“And this is one of those times,” I said, already knowing.
“Yeah,” she sighed, leaning her head against my shoulder. “I just needed some us time, Austin. I’ll be better in the morning.”
“I’m always here for you,” I muttered, resting my chin lightly against the top of her head. She took another deep breath, and I felt the tension in her body loosen, just slightly.
“Except,” she added, shifting, “I’ve been sitting in this gigantic house alone for two hours. You know it feels like no one actually lives here, right?” She lifted her head to look at me. “For an eighteen-year-old guy who basically lives alone, you’re disgustingly neat.”
“Most people are neat compared to you,” I said, thinking about the weekend she’d forced Zane and me to help clean her room.
“Yeah, yeah. Whatever.” She turned toward me then, reaching up to push my chin away from her shoulder. “Now let’s talk about why you look like shit.”
“Don’t I always?” I tried, leaning into the self-deprecating humor she usually loved.
“Yeah,” she said, raising an eyebrow, “but tonight more than usual. Tell me.”
I let out a slow breath through my nose, choosing my words carefully. “I don’t think it’s going to work out between me and Yellow.”
She moved away from me like I’d burned her. Her body shifted sharply, her eyes scanning my face in disbelief before the confusion melted into shock.
“What?” she blurted. “Why? She’s all you’ve talked about for a week. Did she not like the waterfall? Did she not like the fireworks? Did you smoke in front of her? I told you not to smoke in front of her.” She paused for half a second before continuing. “Did she think the rose was corny? It was kind of corny, Austin. Damn it. I knew I should’ve talked you out of the rose at her doorstep. Did she—”
“Seren, love, take a breath for me,” I cut her off, genuinely wondering if she was going to run out of air before the words did.
She stopped, her chest rising and falling once before she tilted her head at me, studying my face. “What happened?” she asked. “Tell me.”
“It’s just…” I faltered, already hating the way the words felt in my mouth. “I don’t think I’m good for her.”
My stomach dropped as I said it, like my body was begging me to take it back before it could do any real damage.
“Why?” Seren’s lips pulled into a slight scowl. “And don’t bullshit me.”
I held her gaze, neither of us looking away. “We’re from different worlds.”
“Says who?” she shot back, crossing her arms.
“Says me.” I shrugged, even though nothing about this felt casual. “Listen.
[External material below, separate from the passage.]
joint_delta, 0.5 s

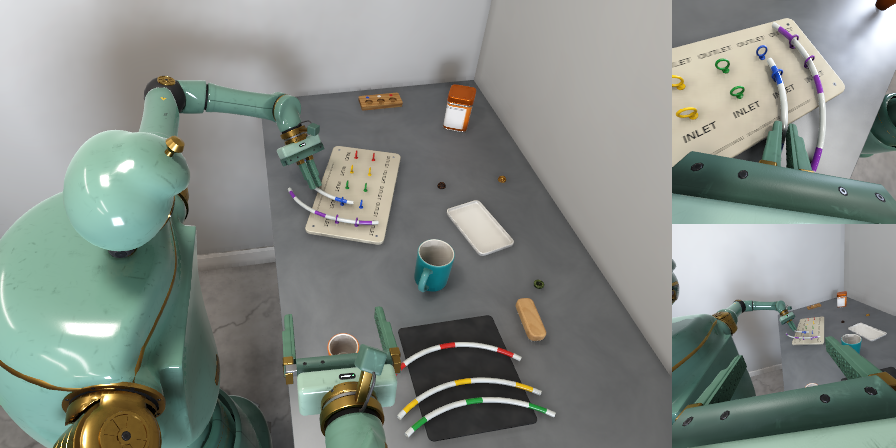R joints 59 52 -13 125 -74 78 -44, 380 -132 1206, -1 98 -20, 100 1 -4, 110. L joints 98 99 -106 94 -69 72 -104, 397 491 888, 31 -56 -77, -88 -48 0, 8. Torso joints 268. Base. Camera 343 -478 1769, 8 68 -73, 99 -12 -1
It’s like… let’s say you met Zane after everything. After Jax.” Her face flinched at the name, just barely. She masked it fast, but I saw it. “After the pills,” I continued quietly. “After the alcohol. After the weed. After the attempt. After all of it.” Seren opened her mouth, then closed it again. So I kept going. “Let’s say you met Zane tomorrow. He knows nothing about your past. Nothing about what happened to you or the things you did to survive it. Do you think you could let him love you without knowing those things?”
“Who says I wouldn’t tell him?” she asked, but her voice lacked conviction.
“Would you?”
She went quiet. “I don’t know,” she admitted after a moment. The silence stretched between us. “Do you want to know what I think?” I nodded. “I think Zane and I are soulmates,” she said simply. “I think our souls were always going to find each other. If we met now, or ten years from now, we’d still end up together.”
“You believe in that shit?” I asked, unable to hide my surprise.
“I never did,” she murmured. “Before Zane.”
My chest tightened. “I don’t know.”
“You can’t understand it until you feel it,” she said. “I can’t explain it. It just feels… inevitable. Me and Zane—we were inevitable.”
“Maybe,” I shrugged, though I could see it clearly now. They were magnets. It took time, but there was never another ending for them.
“So what are you actually scared of Blair finding out?” Seren asked gently. “That you sold drugs? You don’t anymore. It’s in the past. You’re not lying to her. You’re not using her. You’re not trying to hurt her.” She shook her head. “You like her. You, Austin Portwood, actually like a girl for more than what she can give you. Do you really think that doesn’t matter?”
“Listen,” she said, softer now, like she was choosing each word carefully. “Not telling someone everything on day one isn’t lying. It’s just… not unloading every wound you’ve ever carried onto a person you barely know.”
She looked at me steadily. “Lying is when you say something that isn’t true. You haven’t done that. You’re not pretending to be someone else. You’re not still doing it. You’re not pulling her into that world.” She paused. “Everyone gets to decide when their past is relevant. That doesn’t make you a bad person. It makes you human.”